Fig. 2.2 Grid of Threads Blocks in GPU

"Fig. 2.2" shows how thread blocks in a grid is arranged in a GPU. The existing hardware platform makes the application efficient and scalable. For solving large system of dense linear equations Gaussian elimination is a prominent area for researchers and the research to optimize its parallel version is less focused. Koc and Arachchige [14] proposed Gaussian Elimination algorithm over a finite field GF(2) and implemented the same on the Geometric Arithmetic Parallel Processor known as GAPP. Parkinson and Wunderlich [15] proposed the parallel Gaussian Elimination for finite field GF(2) and the same was deployed on the parallel array processor named as ICL-DAP. Bogdanov et

al. [16] used hardware that is parallel in architecture to solve Gaussian Elimination over a finite field GF(2) quickly. This architecture was implemented on a Fieldprogrammable gate array (FPGA). In addition to this, the author also evaluates for a possible implementation based on ASIC architecture. All these solutions can solve only small systems of either dense or sparse linear equations over a finite field GF(2) and are very costly using special kind of architecture shown in "Fig. 2.3".

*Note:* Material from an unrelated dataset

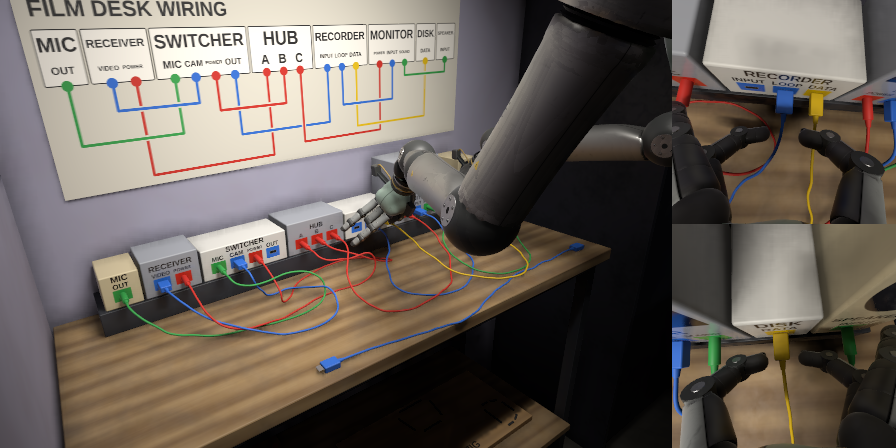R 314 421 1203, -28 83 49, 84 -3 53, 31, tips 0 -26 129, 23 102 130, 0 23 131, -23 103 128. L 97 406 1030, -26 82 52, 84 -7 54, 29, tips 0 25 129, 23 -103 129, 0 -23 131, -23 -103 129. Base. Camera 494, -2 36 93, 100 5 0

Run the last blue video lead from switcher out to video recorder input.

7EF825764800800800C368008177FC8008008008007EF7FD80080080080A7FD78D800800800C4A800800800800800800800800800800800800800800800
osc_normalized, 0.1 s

Fig. 2.3 Multi GPUs Connection to host

Albrecht and Pernet [17] proposed the solution of a dense system of linear equations over a finite field GF(2). The solution used multicore architectures and are very efficient and part of the M4RI (Method of four Russians) library [18]. This solution shows the performance results for 64 X 64 K linear systems of equations and presented that their method is as good as to the implementation by Allan Steel [19] for solving Gaussian Elimination over GF(2) using MAGMA library.

This is the first work to address Gaussian Elimination over GF(2) in a general-purpose processor. This solution shows the performance results for 64 X 64 K linear systems of equations and presented that their method is as good as to the implementation by Allan Steel [19] for solving Gaussian Elimination over GF(2) using MAGMA library.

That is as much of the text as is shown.